Home / Lifstyle / Inilah Alasan Kenapa Berwisata ke Raja Ampat Sangat Mahal!
Inilah Alasan Kenapa Berwisata ke Raja Ampat Sangat Mahal!

Inilah Alasan Kenapa Berwisata ke Raja Ampat Sangat Mahal!

Kabar Lifestyle – Raja Ampat mempunyai destinasi wisata yang eksotis. Tahukah Anda berwisata ke sana begitu mahal. Berikut alasannya!

Siapa yang tidak tahu Raja Ampat? Primadona baru dari timur Indonesia ini telah mulai di kenal banyak wisatawan dalam negeri ataupun mancanegara. Tetapi sayangnya, biaya untuk berkunjung ke tempat itu masih termasuk mahal.

Pikirkan saja, untuk menikmati keindahan yang ada ditempat ini, sekurang-kurangnya wisatawan mesti merogoh kocek sekitaran Rp5 juta untuk estimasi 5-6 hari (di luar tiket pesawat pulang-pergi).

Pembangunan infrastrukur yang belum rata memanglah jadi satu diantara alasan paling utama, tingginya biaya hidup di lokasi itu.

Namun, ada kenyataan menarik lain yang di sampaikan Kepala Dinas Pariwisata Provinsi Papua Barat, Edi Sumarwoto.

“Infrastruktur di Raja Ampat itu masih begitu minim. Untuk pindah dari satu spot ke spot lain mesti memakai speed boat atau long boat dengan estimasi 3 jam. Bagaimana tidak mahal biayanya,” katanya, Jumat (30/9/2016).

Infrastruktur ini dapat berdampak pada pelayanan bahan bakar minyak yang ada di sekitaran lokasi. Edi mengaku, sampai detik ini belum ada pelayanan bbm dengan harga normal.

Diluar itu, kelangkaan tenaga kerja di Raja Ampat bikin biaya operasional makin mahal. Hanya satu cara yaitu dengan lakukan percepatan infrastruktur seperti, pembangunan bandara, pelabuhan, dan alat-alat angkut yang ideal.

“Tidak usah jauh-jauh ngomongin bbm. Pasokan air bersih yang ada di sini itu semua murni dari air galon. Dipasok dari Sorong dengan harga Rp50 ribu, setelah masuk Raja Ampat harga nya melambung 2 kali lipat,” tuturnya.

Lihat hal tersebut, Edi menghimbau pihak Kementerian Pariwisata untuk serius mendukung pembangunan yang berorientasikan nasional.
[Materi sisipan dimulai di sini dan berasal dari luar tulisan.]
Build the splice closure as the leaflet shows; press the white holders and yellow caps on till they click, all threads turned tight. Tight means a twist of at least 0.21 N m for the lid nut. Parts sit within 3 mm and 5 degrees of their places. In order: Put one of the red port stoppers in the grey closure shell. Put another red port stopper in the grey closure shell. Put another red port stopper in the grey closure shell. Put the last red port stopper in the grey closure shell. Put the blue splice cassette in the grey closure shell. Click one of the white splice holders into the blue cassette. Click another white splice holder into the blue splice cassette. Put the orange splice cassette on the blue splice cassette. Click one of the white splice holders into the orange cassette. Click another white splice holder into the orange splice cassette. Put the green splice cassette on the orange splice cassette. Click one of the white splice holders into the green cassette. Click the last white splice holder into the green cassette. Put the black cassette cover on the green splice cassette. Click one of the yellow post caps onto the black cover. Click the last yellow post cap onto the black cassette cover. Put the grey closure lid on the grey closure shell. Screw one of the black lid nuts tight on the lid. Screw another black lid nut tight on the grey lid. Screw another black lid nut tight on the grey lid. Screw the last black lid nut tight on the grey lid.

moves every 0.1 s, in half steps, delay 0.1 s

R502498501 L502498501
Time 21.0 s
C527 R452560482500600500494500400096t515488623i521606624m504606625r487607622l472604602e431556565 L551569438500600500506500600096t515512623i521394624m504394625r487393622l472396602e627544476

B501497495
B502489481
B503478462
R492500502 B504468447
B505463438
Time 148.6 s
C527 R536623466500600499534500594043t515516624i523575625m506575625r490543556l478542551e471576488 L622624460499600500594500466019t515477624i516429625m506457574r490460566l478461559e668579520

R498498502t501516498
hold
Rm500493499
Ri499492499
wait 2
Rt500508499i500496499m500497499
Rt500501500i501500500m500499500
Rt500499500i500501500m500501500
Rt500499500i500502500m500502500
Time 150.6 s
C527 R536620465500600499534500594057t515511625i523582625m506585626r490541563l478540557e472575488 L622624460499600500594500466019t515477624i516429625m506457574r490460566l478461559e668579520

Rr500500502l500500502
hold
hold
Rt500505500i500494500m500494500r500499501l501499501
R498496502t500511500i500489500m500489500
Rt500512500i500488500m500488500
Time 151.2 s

Menurut dia, peningkatan infrastruktur di Raja Ampat telah mulai terasa, namun pergerakannya begitu pelan lantaran belum serius.

“Mungkin “mereka” masih mementingkan daerah masing-masing. Kami merasa jadi terkotak-kotakkan serta implementasinya masih cenderung kedaerahan,” tutupnya.